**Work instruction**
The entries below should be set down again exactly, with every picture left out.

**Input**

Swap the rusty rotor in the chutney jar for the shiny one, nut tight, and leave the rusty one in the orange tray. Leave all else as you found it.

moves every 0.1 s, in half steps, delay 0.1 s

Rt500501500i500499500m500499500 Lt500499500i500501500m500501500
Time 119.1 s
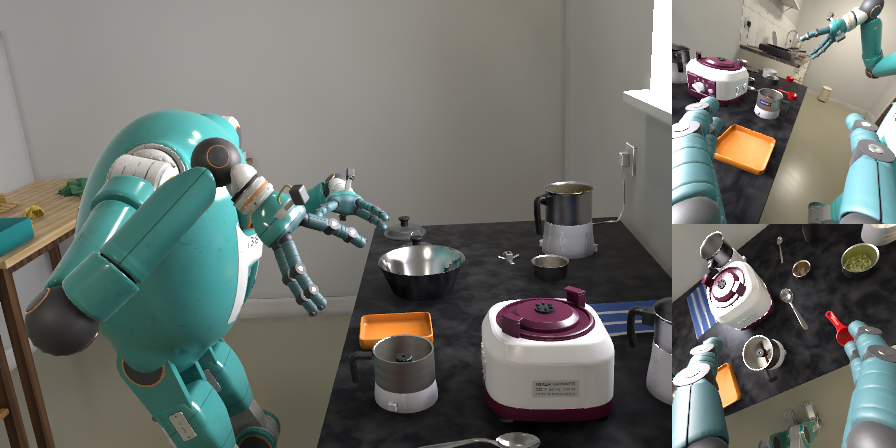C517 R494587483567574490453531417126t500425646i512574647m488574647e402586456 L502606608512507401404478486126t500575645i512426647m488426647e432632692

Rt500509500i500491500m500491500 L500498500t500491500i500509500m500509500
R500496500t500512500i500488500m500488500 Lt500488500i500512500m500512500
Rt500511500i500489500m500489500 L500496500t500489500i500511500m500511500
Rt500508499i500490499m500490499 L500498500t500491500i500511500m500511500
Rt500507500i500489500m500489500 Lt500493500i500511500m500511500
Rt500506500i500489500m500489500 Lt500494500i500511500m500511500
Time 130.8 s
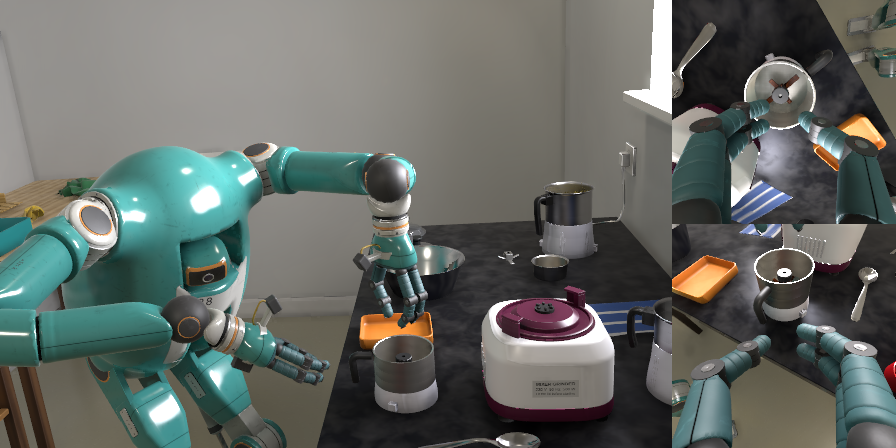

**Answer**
Swap the rusty rotor in the chutney jar for the shiny one, nut tight, and leave the rusty one in the orange tray. Leave all else as you found it.

moves every 0.1 s, in half steps, delay 0.1 s

Rt500501500i500499500m500499500 Lt500499500i500501500m500501500
Time 119.1 s
C517 R494587483567574490453531417126t500425646i512574647m488574647e402586456 L502606608512507401404478486126t500575645i512426647m488426647e432632692

Rt500509500i500491500m500491500 L500498500t500491500i500509500m500509500
R500496500t500512500i500488500m500488500 Lt500488500i500512500m500512500
Rt500511500i500489500m500489500 L500496500t500489500i500511500m500511500
Rt500508499i500490499m500490499 L500498500t500491500i500511500m500511500
Rt500507500i500489500m500489500 Lt500493500i500511500m500511500
Rt500506500i500489500m500489500 Lt500494500i500511500m500511500
Time 130.8 s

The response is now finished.